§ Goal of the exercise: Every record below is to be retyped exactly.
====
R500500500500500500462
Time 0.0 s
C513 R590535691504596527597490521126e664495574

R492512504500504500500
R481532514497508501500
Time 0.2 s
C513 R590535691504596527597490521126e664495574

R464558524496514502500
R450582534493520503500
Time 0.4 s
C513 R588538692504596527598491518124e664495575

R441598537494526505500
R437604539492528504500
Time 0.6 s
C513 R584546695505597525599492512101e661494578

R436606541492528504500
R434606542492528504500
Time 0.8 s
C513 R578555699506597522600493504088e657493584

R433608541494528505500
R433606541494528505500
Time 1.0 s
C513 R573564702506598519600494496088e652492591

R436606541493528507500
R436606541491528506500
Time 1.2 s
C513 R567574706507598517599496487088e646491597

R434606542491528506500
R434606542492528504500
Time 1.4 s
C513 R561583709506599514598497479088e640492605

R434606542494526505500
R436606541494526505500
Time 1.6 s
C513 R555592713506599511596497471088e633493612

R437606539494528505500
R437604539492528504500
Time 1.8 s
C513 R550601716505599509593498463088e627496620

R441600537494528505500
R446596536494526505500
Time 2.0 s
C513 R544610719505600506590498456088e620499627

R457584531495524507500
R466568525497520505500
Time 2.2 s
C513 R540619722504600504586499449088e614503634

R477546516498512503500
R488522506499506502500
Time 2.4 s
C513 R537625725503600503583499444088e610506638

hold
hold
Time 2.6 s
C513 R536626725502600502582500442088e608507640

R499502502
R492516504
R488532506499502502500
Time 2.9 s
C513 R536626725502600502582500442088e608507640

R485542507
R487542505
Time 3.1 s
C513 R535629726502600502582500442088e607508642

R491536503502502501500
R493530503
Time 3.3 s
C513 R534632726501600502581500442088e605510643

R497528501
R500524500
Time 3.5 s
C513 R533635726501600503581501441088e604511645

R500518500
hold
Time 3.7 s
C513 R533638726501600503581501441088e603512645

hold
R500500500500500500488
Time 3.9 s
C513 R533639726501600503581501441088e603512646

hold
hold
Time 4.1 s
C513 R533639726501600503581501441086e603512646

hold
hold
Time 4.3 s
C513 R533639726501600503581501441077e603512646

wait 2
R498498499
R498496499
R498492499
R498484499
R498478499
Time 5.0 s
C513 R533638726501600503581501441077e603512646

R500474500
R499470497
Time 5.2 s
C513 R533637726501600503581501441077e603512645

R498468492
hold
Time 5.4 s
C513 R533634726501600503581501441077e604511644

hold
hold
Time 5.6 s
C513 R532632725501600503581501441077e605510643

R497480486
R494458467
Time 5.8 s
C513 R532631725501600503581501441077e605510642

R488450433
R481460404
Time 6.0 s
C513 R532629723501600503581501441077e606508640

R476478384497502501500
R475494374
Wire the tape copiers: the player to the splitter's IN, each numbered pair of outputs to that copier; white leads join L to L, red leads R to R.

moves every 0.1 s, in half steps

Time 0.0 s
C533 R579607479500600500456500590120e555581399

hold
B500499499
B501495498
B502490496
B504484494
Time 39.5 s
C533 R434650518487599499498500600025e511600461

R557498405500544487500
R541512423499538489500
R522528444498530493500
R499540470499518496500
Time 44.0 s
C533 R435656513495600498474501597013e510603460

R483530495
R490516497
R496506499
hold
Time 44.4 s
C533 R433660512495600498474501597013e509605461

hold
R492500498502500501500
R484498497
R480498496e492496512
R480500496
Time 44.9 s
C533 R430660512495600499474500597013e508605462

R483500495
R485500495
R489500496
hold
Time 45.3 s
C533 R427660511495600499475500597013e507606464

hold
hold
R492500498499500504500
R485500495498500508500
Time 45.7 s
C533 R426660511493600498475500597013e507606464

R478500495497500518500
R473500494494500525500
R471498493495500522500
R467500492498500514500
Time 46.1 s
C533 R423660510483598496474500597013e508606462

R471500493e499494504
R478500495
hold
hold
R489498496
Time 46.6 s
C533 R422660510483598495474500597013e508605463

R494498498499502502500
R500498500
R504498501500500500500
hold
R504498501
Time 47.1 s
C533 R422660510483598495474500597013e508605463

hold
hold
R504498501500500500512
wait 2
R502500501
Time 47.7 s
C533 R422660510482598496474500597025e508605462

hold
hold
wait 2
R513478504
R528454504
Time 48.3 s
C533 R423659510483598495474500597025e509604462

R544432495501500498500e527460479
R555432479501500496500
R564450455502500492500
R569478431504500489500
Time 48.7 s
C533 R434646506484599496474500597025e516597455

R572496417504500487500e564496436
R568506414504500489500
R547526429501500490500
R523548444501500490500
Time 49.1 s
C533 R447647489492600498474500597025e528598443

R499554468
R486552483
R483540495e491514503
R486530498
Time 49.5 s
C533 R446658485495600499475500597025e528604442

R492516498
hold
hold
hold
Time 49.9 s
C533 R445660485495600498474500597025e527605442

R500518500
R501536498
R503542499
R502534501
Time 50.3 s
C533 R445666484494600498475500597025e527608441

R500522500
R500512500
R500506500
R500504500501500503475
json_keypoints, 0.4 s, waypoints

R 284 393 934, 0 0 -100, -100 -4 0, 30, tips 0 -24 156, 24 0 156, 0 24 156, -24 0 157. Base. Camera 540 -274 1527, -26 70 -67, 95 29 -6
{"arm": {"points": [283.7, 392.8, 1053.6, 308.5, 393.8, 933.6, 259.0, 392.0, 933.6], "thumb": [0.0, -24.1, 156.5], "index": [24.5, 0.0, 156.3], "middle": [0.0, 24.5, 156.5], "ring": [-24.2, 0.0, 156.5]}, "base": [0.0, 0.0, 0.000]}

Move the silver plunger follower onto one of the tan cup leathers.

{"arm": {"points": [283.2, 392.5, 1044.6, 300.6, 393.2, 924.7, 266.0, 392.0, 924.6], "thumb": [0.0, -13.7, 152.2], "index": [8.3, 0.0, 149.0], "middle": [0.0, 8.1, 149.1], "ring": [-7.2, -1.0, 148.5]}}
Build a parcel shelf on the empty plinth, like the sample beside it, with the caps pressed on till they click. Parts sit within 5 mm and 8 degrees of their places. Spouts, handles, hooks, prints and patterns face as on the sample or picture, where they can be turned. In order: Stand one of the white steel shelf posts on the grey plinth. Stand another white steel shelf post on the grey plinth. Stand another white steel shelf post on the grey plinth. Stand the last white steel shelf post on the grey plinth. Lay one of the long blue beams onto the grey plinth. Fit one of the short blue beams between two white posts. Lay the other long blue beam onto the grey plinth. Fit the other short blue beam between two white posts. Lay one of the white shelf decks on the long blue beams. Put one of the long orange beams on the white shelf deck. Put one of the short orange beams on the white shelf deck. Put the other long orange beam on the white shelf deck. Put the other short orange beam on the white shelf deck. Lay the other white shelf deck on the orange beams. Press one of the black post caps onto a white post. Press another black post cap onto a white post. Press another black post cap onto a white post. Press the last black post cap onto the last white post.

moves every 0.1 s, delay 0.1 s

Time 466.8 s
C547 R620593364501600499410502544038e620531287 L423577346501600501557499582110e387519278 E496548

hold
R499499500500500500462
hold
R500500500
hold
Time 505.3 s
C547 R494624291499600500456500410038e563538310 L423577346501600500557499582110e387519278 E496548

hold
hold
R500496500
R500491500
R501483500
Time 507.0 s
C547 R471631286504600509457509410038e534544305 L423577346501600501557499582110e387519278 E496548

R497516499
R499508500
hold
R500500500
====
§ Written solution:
R500500500500500500462
Time 0.0 s
C513 R590535691504596527597490521126e664495574

R492512504500504500500
R481532514497508501500
Time 0.2 s
C513 R590535691504596527597490521126e664495574

R464558524496514502500
R450582534493520503500
Time 0.4 s
C513 R588538692504596527598491518124e664495575

R441598537494526505500
R437604539492528504500
Time 0.6 s
C513 R584546695505597525599492512101e661494578

R436606541492528504500
R434606542492528504500
Time 0.8 s
C513 R578555699506597522600493504088e657493584

R433608541494528505500
R433606541494528505500
Time 1.0 s
C513 R573564702506598519600494496088e652492591

R436606541493528507500
R436606541491528506500
Time 1.2 s
C513 R567574706507598517599496487088e646491597

R434606542491528506500
R434606542492528504500
Time 1.4 s
C513 R561583709506599514598497479088e640492605

R434606542494526505500
R436606541494526505500
Time 1.6 s
C513 R555592713506599511596497471088e633493612

R437606539494528505500
R437604539492528504500
Time 1.8 s
C513 R550601716505599509593498463088e627496620

R441600537494528505500
R446596536494526505500
Time 2.0 s
C513 R544610719505600506590498456088e620499627

R457584531495524507500
R466568525497520505500
Time 2.2 s
C513 R540619722504600504586499449088e614503634

R477546516498512503500
R488522506499506502500
Time 2.4 s
C513 R537625725503600503583499444088e610506638

hold
hold
Time 2.6 s
C513 R536626725502600502582500442088e608507640

R499502502
R492516504
R488532506499502502500
Time 2.9 s
C513 R536626725502600502582500442088e608507640

R485542507
R487542505
Time 3.1 s
C513 R535629726502600502582500442088e607508642

R491536503502502501500
R493530503
Time 3.3 s
C513 R534632726501600502581500442088e605510643

R497528501
R500524500
Time 3.5 s
C513 R533635726501600503581501441088e604511645

R500518500
hold
Time 3.7 s
C513 R533638726501600503581501441088e603512645

hold
R500500500500500500488
Time 3.9 s
C513 R533639726501600503581501441088e603512646

hold
hold
Time 4.1 s
C513 R533639726501600503581501441086e603512646

hold
hold
Time 4.3 s
C513 R533639726501600503581501441077e603512646

wait 2
R498498499
R498496499
R498492499
R498484499
R498478499
Time 5.0 s
C513 R533638726501600503581501441077e603512646

R500474500
R499470497
Time 5.2 s
C513 R533637726501600503581501441077e603512645

R498468492
hold
Time 5.4 s
C513 R533634726501600503581501441077e604511644

hold
hold
Time 5.6 s
C513 R532632725501600503581501441077e605510643

R497480486
R494458467
Time 5.8 s
C513 R532631725501600503581501441077e605510642

R488450433
R481460404
Time 6.0 s
C513 R532629723501600503581501441077e606508640

R476478384497502501500
R475494374
Wire the tape copiers: the player to the splitter's IN, each numbered pair of outputs to that copier; white leads join L to L, red leads R to R.

moves every 0.1 s, in half steps

Time 0.0 s
C533 R579607479500600500456500590120e555581399

hold
B500499499
B501495498
B502490496
B504484494
Time 39.5 s
C533 R434650518487599499498500600025e511600461

R557498405500544487500
R541512423499538489500
R522528444498530493500
R499540470499518496500
Time 44.0 s
C533 R435656513495600498474501597013e510603460

R483530495
R490516497
R496506499
hold
Time 44.4 s
C533 R433660512495600498474501597013e509605461

hold
R492500498502500501500
R484498497
R480498496e492496512
R480500496
Time 44.9 s
C533 R430660512495600499474500597013e508605462

R483500495
R485500495
R489500496
hold
Time 45.3 s
C533 R427660511495600499475500597013e507606464

hold
hold
R492500498499500504500
R485500495498500508500
Time 45.7 s
C533 R426660511493600498475500597013e507606464

R478500495497500518500
R473500494494500525500
R471498493495500522500
R467500492498500514500
Time 46.1 s
C533 R423660510483598496474500597013e508606462

R471500493e499494504
R478500495
hold
hold
R489498496
Time 46.6 s
C533 R422660510483598495474500597013e508605463

R494498498499502502500
R500498500
R504498501500500500500
hold
R504498501
Time 47.1 s
C533 R422660510483598495474500597013e508605463

hold
hold
R504498501500500500512
wait 2
R502500501
Time 47.7 s
C533 R422660510482598496474500597025e508605462

hold
hold
wait 2
R513478504
R528454504
Time 48.3 s
C533 R423659510483598495474500597025e509604462

R544432495501500498500e527460479
R555432479501500496500
R564450455502500492500
R569478431504500489500
Time 48.7 s
C533 R434646506484599496474500597025e516597455

R572496417504500487500e564496436
R568506414504500489500
R547526429501500490500
R523548444501500490500
Time 49.1 s
C533 R447647489492600498474500597025e528598443

R499554468
R486552483
R483540495e491514503
R486530498
Time 49.5 s
C533 R446658485495600499475500597025e528604442

R492516498
hold
hold
hold
Time 49.9 s
C533 R445660485495600498474500597025e527605442

R500518500
R501536498
R503542499
R502534501
Time 50.3 s
C533 R445666484494600498475500597025e527608441

R500522500
R500512500
R500506500
R500504500501500503475
json_keypoints, 0.4 s, waypoints

R 284 393 934, 0 0 -100, -100 -4 0, 30, tips 0 -24 156, 24 0 156, 0 24 156, -24 0 157. Base. Camera 540 -274 1527, -26 70 -67, 95 29 -6
{"arm": {"points": [283.7, 392.8, 1053.6, 308.5, 393.8, 933.6, 259.0, 392.0, 933.6], "thumb": [0.0, -24.1, 156.5], "index": [24.5, 0.0, 156.3], "middle": [0.0, 24.5, 156.5], "ring": [-24.2, 0.0, 156.5]}, "base": [0.0, 0.0, 0.000]}

Move the silver plunger follower onto one of the tan cup leathers.

{"arm": {"points": [283.2, 392.5, 1044.6, 300.6, 393.2, 924.7, 266.0, 392.0, 924.6], "thumb": [0.0, -13.7, 152.2], "index": [8.3, 0.0, 149.0], "middle": [0.0, 8.1, 149.1], "ring": [-7.2, -1.0, 148.5]}}
Build a parcel shelf on the empty plinth, like the sample beside it, with the caps pressed on till they click. Parts sit within 5 mm and 8 degrees of their places. Spouts, handles, hooks, prints and patterns face as on the sample or picture, where they can be turned. In order: Stand one of the white steel shelf posts on the grey plinth. Stand another white steel shelf post on the grey plinth. Stand another white steel shelf post on the grey plinth. Stand the last white steel shelf post on the grey plinth. Lay one of the long blue beams onto the grey plinth. Fit one of the short blue beams between two white posts. Lay the other long blue beam onto the grey plinth. Fit the other short blue beam between two white posts. Lay one of the white shelf decks on the long blue beams. Put one of the long orange beams on the white shelf deck. Put one of the short orange beams on the white shelf deck. Put the other long orange beam on the white shelf deck. Put the other short orange beam on the white shelf deck. Lay the other white shelf deck on the orange beams. Press one of the black post caps onto a white post. Press another black post cap onto a white post. Press another black post cap onto a white post. Press the last black post cap onto the last white post.

moves every 0.1 s, delay 0.1 s

Time 466.8 s
C547 R620593364501600499410502544038e620531287 L423577346501600501557499582110e387519278 E496548

hold
R499499500500500500462
hold
R500500500
hold
Time 505.3 s
C547 R494624291499600500456500410038e563538310 L423577346501600500557499582110e387519278 E496548

hold
hold
R500496500
R500491500
R501483500
Time 507.0 s
C547 R471631286504600509457509410038e534544305 L423577346501600501557499582110e387519278 E496548

R497516499
R499508500
hold
R500500500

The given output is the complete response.